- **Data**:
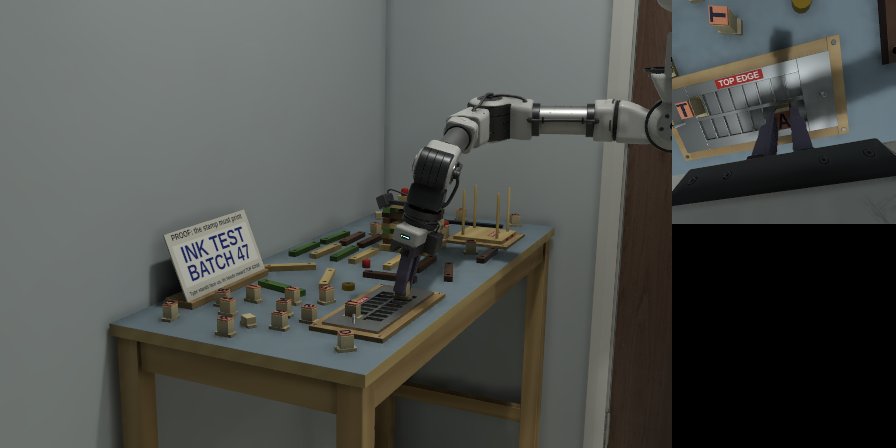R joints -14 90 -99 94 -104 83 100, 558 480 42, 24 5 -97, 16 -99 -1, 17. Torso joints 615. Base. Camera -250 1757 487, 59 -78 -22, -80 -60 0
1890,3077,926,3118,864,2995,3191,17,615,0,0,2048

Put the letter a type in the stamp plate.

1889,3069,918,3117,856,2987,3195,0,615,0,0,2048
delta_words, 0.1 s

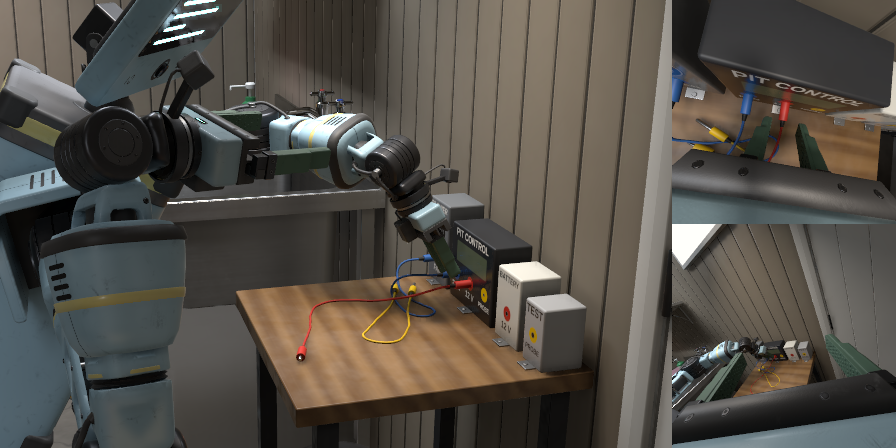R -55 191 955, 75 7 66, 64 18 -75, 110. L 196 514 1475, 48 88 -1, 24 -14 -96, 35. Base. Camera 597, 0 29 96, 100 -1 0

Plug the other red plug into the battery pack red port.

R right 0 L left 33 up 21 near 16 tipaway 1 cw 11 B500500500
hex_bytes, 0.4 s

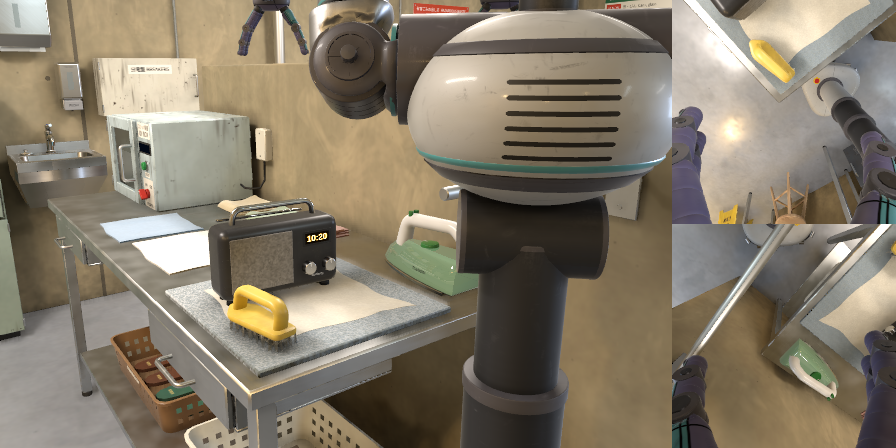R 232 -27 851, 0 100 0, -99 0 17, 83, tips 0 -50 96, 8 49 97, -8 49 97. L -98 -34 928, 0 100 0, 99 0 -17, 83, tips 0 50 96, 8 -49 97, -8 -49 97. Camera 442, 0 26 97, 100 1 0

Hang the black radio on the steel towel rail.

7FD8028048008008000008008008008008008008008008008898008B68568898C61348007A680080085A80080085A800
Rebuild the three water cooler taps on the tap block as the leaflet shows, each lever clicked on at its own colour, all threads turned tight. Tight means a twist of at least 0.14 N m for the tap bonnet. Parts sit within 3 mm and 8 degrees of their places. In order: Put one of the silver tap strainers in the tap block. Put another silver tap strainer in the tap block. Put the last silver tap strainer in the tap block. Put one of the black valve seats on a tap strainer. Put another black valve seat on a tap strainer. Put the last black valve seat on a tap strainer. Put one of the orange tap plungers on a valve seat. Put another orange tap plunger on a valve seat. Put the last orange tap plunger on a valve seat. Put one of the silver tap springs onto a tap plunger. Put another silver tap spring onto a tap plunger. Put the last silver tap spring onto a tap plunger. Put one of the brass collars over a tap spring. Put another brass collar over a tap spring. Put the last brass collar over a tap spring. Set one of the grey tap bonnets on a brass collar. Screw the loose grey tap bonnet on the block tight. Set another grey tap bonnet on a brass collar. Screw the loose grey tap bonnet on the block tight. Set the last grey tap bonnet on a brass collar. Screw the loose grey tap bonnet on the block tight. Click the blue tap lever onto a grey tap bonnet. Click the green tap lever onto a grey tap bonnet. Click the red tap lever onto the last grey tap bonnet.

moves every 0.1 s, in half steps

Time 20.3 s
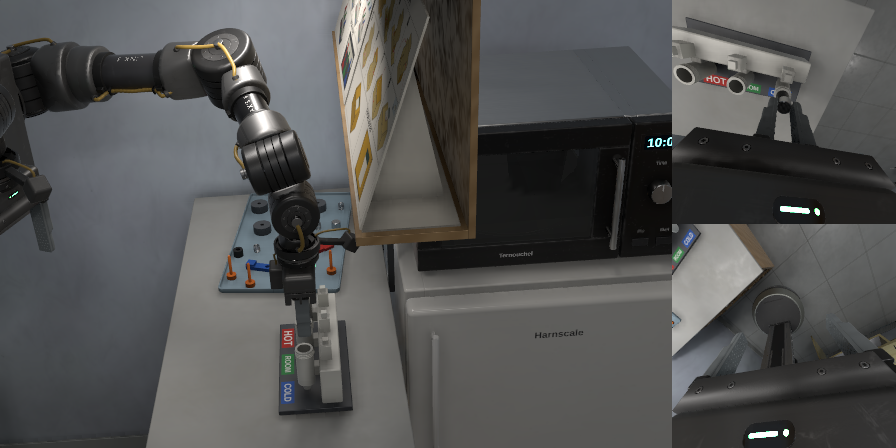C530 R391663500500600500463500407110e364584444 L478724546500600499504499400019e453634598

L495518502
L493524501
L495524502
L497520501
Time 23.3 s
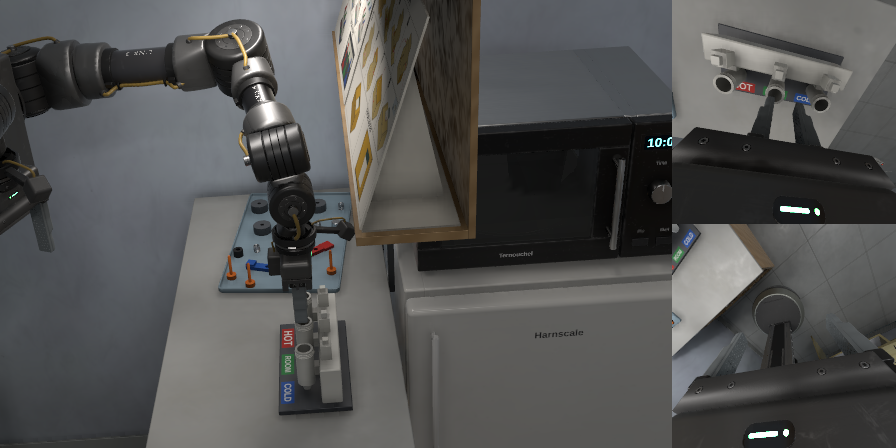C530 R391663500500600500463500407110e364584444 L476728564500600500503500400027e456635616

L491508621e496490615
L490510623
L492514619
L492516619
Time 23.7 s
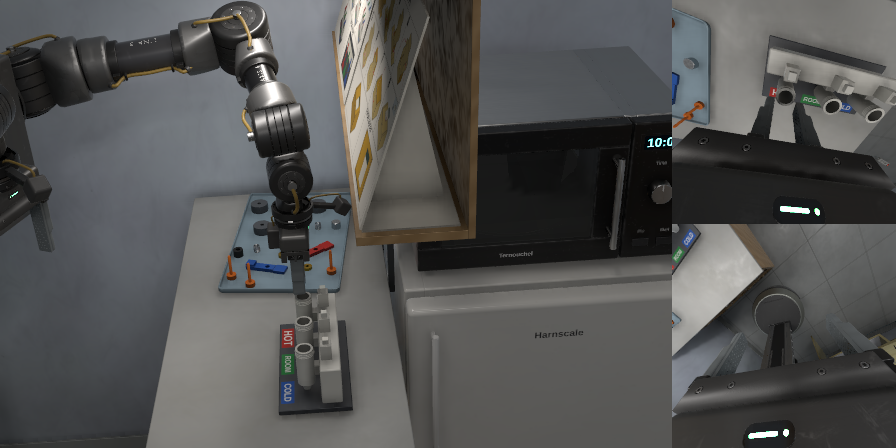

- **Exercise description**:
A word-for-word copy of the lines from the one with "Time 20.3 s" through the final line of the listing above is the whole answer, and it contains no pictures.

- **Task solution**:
Time 20.3 s
C530 R391663500500600500463500407110e364584444 L478724546500600499504499400019e453634598

L495518502
L493524501
L495524502
L497520501
Time 23.3 s
C530 R391663500500600500463500407110e364584444 L476728564500600500503500400027e456635616

L491508621e496490615
L490510623
L492514619
L492516619
Time 23.7 s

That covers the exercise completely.